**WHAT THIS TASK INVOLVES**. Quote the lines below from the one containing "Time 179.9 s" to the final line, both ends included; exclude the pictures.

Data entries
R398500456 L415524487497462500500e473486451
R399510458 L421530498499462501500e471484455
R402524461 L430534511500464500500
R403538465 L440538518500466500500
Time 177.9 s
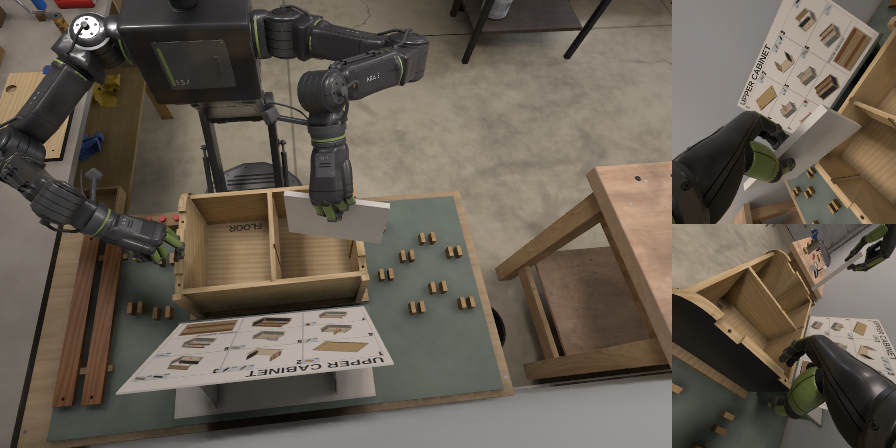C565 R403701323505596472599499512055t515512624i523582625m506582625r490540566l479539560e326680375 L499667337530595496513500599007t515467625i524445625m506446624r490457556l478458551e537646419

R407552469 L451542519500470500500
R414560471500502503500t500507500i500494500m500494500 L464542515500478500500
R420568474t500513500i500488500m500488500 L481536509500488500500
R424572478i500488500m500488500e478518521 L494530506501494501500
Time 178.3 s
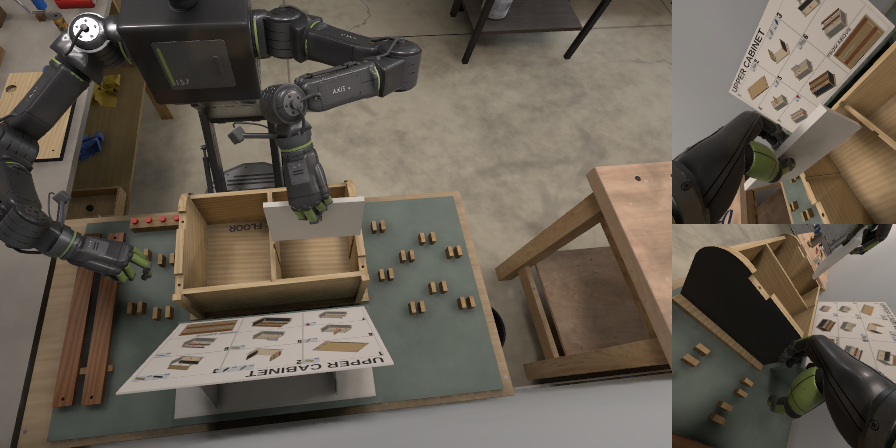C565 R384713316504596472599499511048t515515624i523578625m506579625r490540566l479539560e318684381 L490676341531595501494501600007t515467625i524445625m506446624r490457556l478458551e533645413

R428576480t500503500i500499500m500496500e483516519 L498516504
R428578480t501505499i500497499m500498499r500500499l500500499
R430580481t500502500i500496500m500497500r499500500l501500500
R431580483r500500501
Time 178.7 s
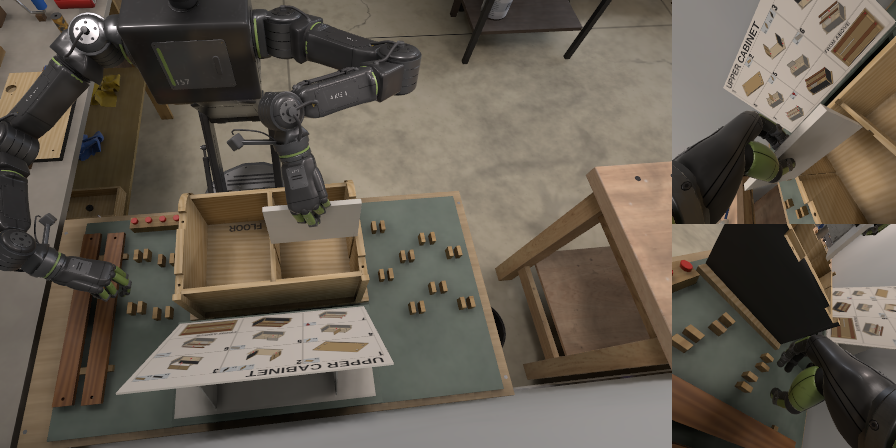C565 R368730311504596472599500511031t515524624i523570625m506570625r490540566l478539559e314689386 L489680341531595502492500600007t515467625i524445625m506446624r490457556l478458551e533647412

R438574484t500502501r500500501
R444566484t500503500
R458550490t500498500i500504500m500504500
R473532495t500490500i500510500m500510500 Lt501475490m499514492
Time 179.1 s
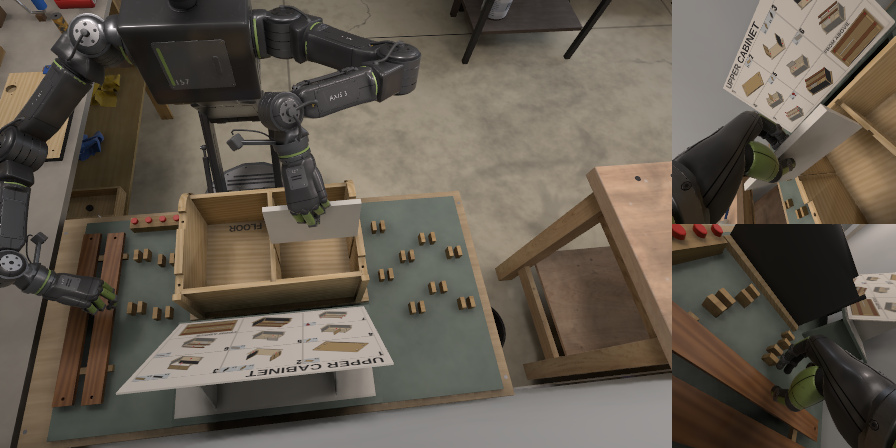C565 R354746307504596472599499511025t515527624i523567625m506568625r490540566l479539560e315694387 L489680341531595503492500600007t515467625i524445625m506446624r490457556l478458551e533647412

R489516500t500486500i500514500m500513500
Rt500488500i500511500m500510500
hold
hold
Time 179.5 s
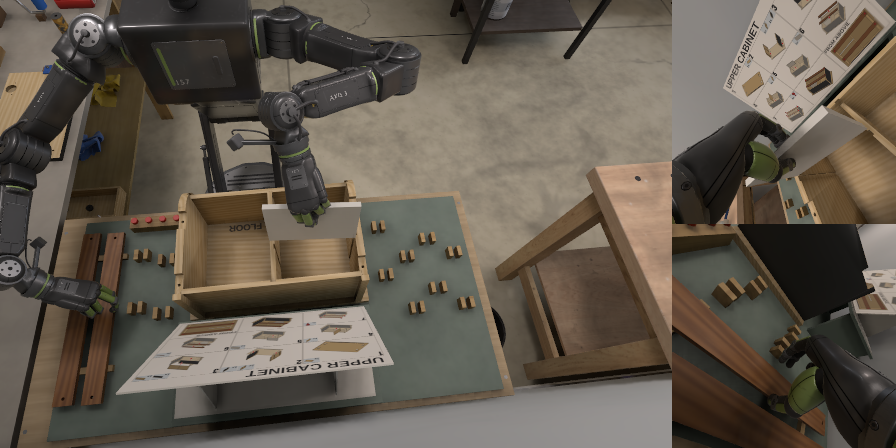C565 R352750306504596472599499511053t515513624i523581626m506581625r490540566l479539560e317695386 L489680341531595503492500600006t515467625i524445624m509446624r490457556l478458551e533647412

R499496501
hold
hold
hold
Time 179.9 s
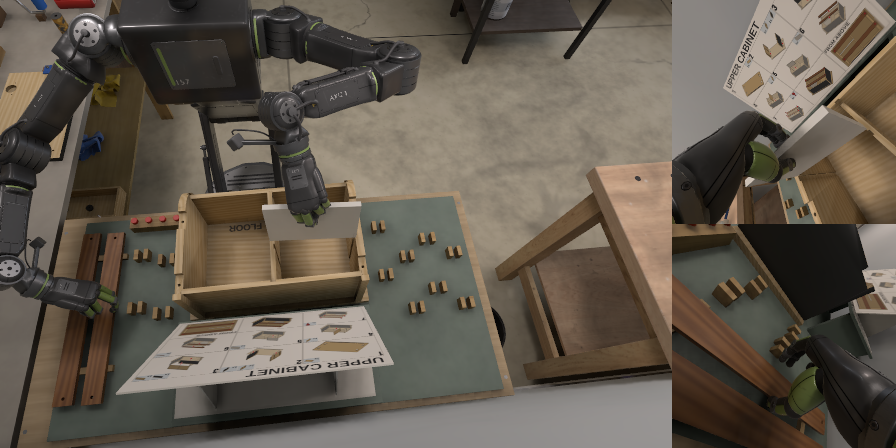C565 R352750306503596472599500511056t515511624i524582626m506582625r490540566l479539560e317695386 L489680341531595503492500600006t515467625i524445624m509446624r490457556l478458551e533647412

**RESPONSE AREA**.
Time 179.9 s
C565 R352750306503596472599500511056t515511624i524582626m506582625r490540566l479539560e317695386 L489680341531595503492500600006t515467625i524445624m509446624r490457556l478458551e533647412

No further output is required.